Equality under the law, and equal treatment of individuals without regard for identity are core values of a free society. Equal outcomes among groups cannot be enforced without dismantling freedom and shredding individual rights. The idea that success, wealth, and opportunities should be seized and redistributed to create “equity” is totalitarian and all totalitarian movements, whether they’re found on the Left or the Right, whether they’re antiracist or white-nationalist are, in the end, alike. That’s why their propaganda looks the same.

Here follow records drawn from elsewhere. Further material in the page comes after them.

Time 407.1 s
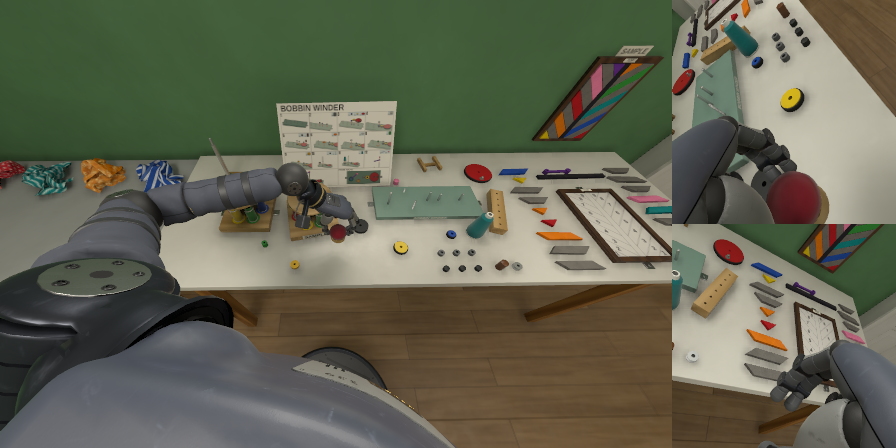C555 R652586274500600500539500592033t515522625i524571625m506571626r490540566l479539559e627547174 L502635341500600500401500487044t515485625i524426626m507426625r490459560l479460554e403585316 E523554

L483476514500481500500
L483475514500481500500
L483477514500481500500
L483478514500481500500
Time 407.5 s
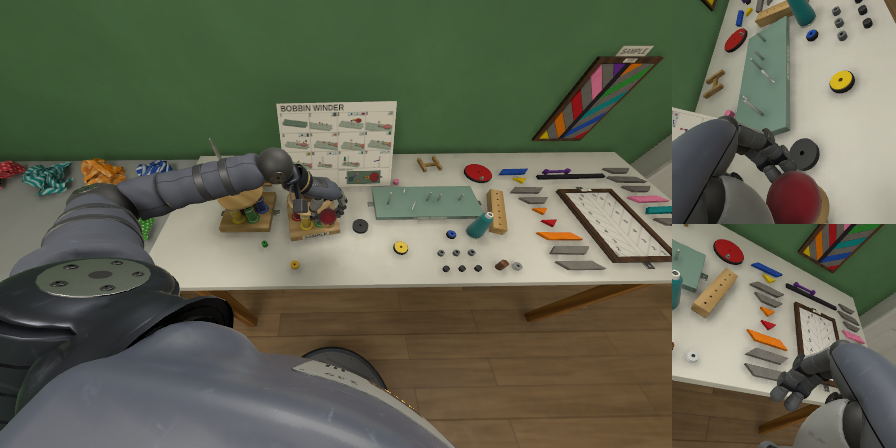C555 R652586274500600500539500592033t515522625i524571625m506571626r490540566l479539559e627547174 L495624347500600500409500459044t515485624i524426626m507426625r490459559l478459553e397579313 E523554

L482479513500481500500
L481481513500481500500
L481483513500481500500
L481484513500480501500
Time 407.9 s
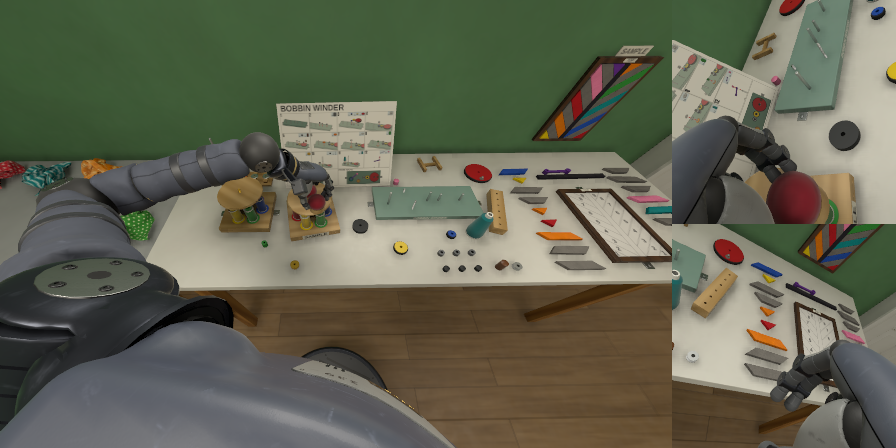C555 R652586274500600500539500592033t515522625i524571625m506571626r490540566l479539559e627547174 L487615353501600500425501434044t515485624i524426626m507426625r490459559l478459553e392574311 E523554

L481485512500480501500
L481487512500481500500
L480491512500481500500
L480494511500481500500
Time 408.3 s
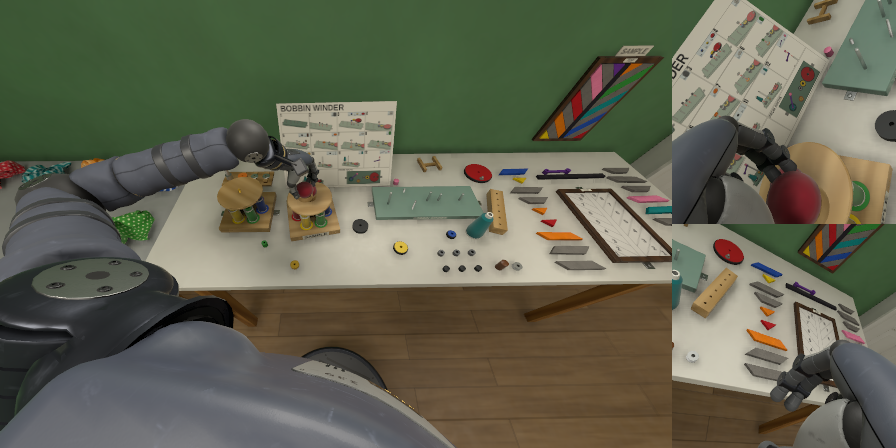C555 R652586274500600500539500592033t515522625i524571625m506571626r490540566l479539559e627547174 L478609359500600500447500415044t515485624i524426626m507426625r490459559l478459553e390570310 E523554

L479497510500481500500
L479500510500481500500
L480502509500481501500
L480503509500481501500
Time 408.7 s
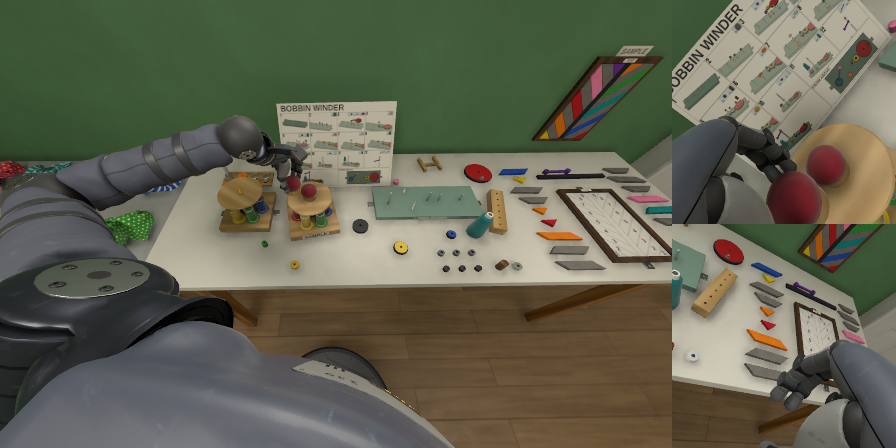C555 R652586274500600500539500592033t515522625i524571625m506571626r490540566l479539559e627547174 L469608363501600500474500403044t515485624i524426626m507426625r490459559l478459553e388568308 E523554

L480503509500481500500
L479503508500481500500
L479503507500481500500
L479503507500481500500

There’s no such thing as too many Jews among the “faces of power.” There’s no such thing as too many Asians at Harvard or Stuyvesant or Thomas Jefferson or Lowell. There’s no such thing as too many Nigerians at Cornell. Jewish success is good. Asian American success is good. Immigrant success is good. Using power to dismantle success, to bar people from success, or to confiscate and redistribute success is bad. Everyone should be treated as an individual, and all individuals should be able to succeed to the limits of their talent without anyone complaining that too many people who look like them are succeeding. There is no such thing as antiracist discrimination because all discrimination is racist. And anyone who keeps lists of Jews is probably doing it for bad reasons.